The report is aimed at aiding regulators and policymakers as they consider how much oversight to levy on financial markets and will be released in stages for comment.
The Fed and the SEC are requiring banks to bring many of these obligations onto their own balance sheets. As that happens, the shadow banking system will disappear, according to Christopher Whalen, managing director at Institutional Risk Analytics.
"It's an interesting historical document, but if anything it's a great illustration of what the Fed did wrong," Whalen told Bloomberg.
Given the size of this parallel banking system and its vulnerability to further panics, "it is imperative for policy makers to assess whether shadow banks should have access to official backstops permanently, or be regulated out of existence," the Fed researchers wrote.
In order to mitigate future financial crises, the Senate on Thursday passed a financial reform bill in a 60-39 vote, following House passage last month.
Democrats say the bill will cut the odds of another crisis and better handle one when it arrives. They also contend it will restore confidence in U.S. financial markets, protect consumers and spur growth while putting an end to taxpayer-funded bailouts of banks.
But the bill doesn't tackle Fannie and Freddie, and that leaves some wondering whether it addresses the fundamental problems presented by the shadow banking system.

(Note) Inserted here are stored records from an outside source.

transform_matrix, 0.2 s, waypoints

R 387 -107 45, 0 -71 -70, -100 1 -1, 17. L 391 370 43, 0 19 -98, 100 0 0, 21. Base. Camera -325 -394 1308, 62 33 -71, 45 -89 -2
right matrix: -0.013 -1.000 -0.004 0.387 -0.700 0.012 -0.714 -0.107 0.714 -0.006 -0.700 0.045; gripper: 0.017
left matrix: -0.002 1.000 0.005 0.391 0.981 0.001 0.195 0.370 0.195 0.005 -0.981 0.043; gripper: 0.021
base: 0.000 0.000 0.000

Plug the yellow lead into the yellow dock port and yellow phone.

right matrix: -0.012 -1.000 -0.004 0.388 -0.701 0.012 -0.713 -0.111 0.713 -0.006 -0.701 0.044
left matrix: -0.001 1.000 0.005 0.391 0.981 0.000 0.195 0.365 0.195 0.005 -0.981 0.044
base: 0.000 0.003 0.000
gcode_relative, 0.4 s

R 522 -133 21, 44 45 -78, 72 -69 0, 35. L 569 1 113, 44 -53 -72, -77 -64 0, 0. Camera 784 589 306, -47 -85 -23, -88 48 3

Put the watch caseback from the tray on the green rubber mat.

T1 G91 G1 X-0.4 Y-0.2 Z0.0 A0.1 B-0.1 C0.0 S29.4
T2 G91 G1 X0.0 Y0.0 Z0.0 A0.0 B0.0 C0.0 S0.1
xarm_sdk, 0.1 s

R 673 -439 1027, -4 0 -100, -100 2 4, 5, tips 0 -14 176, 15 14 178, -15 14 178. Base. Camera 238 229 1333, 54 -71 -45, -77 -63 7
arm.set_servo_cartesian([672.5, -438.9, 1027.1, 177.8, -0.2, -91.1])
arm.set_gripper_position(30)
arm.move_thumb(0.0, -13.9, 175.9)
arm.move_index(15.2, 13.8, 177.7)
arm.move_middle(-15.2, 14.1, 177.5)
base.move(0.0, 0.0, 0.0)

"Distilled to its essence, the Dodd-Frank Act's task is to address the increasing propensity of the financial sector to put the system at risk and be eventually bailed out at taxpayer expense," Viral V Acharya, Professor of Finance at the Stern School of Business at New York University wrote on Friday in the Financial Times.
But by failing to address problems at Freddie and Fannie and other shadow entities, "implicit government guarantees for large parts of the shadow banking sector remain unaddressed." Acharya wrote.
"The Dodd-Frank Act is right in charging depository banks to build party walls. But alas the party can – and did – happen elsewhere in the shadow banking system," he wrote.